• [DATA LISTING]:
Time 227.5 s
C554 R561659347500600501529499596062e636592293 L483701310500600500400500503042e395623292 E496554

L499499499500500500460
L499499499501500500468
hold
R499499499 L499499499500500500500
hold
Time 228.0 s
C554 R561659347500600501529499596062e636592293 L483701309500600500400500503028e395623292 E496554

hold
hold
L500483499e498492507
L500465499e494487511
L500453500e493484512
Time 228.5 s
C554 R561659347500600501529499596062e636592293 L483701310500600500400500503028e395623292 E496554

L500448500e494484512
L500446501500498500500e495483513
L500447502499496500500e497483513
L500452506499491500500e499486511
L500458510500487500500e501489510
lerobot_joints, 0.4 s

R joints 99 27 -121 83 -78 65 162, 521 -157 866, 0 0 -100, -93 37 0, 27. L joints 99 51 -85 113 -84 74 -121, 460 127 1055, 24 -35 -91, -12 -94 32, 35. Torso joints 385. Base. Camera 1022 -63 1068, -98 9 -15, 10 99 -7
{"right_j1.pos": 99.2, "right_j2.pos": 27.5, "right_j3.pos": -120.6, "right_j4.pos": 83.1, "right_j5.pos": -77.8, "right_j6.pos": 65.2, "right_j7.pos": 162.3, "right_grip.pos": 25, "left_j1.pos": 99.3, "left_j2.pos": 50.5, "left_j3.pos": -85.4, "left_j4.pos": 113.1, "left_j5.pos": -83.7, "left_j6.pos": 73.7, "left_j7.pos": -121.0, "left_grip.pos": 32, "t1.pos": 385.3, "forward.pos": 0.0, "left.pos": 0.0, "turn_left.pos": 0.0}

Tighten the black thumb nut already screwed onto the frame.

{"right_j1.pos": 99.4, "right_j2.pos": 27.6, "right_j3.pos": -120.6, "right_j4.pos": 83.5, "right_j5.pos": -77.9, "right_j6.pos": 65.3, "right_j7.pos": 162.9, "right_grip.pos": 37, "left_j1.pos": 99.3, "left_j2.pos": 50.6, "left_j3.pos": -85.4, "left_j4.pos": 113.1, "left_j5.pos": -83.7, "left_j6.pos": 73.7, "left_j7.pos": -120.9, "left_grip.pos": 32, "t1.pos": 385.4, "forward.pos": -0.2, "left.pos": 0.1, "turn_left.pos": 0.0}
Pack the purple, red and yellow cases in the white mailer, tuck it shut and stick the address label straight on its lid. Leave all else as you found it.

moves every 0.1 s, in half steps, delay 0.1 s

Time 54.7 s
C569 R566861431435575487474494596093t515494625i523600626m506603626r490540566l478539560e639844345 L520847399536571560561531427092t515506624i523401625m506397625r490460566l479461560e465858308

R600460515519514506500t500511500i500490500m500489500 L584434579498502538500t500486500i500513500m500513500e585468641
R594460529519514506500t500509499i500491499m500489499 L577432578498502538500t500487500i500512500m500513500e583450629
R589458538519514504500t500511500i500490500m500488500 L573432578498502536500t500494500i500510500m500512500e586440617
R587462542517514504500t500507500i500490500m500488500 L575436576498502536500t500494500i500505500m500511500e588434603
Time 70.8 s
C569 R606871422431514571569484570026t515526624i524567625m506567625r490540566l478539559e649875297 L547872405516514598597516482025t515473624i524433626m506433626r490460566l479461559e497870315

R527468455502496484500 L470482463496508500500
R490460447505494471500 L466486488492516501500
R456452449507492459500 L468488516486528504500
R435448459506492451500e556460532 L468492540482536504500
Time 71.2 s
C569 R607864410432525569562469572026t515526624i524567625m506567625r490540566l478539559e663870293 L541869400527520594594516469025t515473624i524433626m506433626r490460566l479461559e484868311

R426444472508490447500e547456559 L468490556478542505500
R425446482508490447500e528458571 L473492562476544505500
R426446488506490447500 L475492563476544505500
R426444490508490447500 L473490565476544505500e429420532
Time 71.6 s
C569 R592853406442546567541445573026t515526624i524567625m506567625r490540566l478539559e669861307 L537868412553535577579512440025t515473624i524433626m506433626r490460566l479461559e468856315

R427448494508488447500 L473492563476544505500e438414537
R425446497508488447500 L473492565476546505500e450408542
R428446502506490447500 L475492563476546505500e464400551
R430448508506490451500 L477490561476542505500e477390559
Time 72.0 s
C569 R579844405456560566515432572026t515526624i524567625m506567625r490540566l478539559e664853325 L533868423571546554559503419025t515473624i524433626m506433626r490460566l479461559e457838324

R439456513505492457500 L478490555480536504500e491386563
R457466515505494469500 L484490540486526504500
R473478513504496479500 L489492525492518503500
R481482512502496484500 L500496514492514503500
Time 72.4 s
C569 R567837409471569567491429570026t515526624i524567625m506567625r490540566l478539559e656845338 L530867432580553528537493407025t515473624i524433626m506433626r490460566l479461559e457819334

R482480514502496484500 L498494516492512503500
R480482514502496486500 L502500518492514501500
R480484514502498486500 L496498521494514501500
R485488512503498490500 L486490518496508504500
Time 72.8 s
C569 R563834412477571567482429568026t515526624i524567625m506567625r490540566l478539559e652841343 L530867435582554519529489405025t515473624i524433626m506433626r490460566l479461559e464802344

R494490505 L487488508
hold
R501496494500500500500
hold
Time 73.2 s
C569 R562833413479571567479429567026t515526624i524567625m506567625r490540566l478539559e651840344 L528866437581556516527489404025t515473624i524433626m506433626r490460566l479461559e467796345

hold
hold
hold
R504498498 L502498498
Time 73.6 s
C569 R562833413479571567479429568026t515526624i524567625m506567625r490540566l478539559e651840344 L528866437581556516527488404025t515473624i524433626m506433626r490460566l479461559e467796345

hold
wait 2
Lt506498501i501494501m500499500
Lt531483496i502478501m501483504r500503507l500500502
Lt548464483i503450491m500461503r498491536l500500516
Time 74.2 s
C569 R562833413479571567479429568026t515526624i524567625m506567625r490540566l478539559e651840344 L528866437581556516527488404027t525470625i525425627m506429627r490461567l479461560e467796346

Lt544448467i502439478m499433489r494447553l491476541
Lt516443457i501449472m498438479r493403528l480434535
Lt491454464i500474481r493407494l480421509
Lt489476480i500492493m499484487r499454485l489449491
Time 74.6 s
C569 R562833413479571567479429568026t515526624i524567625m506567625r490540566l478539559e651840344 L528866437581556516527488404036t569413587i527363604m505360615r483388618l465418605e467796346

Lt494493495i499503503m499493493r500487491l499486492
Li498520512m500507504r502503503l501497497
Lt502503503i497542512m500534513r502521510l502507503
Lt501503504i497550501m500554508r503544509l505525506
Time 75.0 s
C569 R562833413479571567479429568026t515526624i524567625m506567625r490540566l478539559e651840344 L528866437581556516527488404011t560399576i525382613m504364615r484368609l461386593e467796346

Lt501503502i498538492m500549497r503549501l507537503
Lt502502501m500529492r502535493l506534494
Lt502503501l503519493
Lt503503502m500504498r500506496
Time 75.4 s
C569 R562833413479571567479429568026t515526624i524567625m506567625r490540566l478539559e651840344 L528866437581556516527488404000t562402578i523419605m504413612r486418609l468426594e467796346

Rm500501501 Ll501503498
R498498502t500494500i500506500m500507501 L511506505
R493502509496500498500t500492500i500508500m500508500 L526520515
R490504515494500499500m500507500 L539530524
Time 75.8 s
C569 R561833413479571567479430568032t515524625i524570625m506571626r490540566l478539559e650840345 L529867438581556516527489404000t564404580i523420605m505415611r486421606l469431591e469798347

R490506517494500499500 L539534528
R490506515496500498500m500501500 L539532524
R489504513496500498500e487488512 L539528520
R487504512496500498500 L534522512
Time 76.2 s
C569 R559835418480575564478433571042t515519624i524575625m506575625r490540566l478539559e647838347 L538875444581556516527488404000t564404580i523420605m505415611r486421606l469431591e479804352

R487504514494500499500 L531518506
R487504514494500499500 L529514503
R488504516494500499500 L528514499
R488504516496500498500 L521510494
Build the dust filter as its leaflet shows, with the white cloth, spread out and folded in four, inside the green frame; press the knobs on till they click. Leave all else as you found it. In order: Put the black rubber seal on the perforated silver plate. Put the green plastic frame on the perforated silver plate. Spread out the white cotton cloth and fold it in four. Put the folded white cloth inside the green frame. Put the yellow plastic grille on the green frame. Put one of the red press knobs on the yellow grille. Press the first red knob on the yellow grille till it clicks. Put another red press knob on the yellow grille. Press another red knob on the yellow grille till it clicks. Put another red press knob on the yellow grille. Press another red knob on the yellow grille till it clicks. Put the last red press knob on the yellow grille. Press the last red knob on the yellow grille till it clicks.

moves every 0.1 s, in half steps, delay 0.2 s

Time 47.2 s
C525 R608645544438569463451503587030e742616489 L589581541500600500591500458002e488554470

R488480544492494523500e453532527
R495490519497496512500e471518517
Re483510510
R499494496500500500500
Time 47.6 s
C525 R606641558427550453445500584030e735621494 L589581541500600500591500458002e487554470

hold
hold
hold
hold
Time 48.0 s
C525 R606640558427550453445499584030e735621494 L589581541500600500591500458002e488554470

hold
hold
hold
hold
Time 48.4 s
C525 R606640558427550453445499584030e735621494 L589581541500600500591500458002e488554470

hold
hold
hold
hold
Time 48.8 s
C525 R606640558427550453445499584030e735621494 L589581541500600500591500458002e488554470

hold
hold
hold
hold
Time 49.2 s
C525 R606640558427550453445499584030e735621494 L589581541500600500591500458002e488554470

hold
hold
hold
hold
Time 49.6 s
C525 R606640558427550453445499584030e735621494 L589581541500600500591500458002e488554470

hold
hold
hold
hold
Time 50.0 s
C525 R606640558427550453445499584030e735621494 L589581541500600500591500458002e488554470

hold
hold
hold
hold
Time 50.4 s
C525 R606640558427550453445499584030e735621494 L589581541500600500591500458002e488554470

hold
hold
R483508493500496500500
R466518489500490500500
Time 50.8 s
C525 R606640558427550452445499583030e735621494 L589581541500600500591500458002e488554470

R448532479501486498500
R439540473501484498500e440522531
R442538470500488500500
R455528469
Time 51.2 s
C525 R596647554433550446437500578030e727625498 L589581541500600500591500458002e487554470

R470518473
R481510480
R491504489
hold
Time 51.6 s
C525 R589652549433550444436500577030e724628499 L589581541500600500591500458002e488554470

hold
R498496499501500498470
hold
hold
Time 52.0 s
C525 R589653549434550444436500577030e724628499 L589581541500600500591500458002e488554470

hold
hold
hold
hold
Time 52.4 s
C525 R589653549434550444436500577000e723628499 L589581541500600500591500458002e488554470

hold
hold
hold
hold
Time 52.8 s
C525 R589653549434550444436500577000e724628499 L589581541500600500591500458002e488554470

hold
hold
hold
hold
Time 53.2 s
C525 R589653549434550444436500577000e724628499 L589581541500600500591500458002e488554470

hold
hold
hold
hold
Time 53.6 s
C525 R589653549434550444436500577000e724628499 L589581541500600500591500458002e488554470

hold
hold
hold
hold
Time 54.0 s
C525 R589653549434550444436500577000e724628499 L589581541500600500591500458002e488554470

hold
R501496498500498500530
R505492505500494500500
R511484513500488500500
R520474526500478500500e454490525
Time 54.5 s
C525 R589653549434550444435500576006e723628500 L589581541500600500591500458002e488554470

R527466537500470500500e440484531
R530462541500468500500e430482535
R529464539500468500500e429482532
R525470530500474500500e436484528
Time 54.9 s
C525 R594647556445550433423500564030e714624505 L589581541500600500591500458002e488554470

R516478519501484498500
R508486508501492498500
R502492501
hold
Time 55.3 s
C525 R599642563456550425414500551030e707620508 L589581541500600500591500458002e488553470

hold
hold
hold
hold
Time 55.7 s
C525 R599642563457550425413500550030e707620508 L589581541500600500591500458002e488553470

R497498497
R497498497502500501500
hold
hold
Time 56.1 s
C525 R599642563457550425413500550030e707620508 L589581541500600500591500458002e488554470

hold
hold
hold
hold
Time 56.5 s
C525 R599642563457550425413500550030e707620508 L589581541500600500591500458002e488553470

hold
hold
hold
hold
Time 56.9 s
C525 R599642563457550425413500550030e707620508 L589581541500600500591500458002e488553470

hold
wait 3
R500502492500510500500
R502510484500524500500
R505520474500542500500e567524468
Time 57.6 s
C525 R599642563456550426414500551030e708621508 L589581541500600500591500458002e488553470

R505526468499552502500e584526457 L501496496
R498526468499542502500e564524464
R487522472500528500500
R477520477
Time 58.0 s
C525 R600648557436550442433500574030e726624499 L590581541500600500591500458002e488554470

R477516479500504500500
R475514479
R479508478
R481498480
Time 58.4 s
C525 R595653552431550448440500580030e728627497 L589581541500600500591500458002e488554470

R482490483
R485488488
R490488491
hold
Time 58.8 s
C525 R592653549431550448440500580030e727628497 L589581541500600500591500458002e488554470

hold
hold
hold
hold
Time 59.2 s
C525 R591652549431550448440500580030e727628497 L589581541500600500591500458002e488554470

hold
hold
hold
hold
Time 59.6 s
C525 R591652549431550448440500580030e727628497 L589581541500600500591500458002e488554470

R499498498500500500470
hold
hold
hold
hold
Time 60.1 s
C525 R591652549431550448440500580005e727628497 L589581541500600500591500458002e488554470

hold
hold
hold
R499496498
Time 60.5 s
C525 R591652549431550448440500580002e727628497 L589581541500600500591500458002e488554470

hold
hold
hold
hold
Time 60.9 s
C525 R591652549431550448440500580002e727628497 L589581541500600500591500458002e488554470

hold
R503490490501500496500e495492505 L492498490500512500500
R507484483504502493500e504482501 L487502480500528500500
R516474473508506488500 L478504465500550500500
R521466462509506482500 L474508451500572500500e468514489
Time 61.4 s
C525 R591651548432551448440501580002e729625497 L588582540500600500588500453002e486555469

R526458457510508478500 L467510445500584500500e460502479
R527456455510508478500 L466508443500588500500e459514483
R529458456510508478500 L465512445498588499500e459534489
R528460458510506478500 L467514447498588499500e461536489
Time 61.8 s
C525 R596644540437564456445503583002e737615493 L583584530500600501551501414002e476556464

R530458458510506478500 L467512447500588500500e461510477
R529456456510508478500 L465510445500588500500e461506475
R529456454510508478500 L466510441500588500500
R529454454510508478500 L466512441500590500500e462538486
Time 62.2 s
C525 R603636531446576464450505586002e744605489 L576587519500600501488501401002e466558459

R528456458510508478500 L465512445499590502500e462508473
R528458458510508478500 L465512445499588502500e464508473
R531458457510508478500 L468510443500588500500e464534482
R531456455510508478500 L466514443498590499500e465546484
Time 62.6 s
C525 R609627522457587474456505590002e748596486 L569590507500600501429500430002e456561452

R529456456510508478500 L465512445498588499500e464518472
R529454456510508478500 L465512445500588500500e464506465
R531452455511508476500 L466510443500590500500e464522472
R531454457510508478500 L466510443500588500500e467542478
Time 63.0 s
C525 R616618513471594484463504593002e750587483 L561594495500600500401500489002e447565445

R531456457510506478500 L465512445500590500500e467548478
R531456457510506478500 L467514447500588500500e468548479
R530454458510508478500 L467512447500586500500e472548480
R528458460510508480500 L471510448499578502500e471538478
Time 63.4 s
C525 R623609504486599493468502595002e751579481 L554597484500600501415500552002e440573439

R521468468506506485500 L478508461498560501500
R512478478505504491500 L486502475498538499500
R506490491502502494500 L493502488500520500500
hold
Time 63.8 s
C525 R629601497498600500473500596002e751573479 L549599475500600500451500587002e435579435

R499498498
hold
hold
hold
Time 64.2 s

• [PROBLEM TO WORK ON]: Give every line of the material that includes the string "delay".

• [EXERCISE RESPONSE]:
moves every 0.1 s, in half steps, delay 0.1 s
moves every 0.1 s, in half steps, delay 0.2 s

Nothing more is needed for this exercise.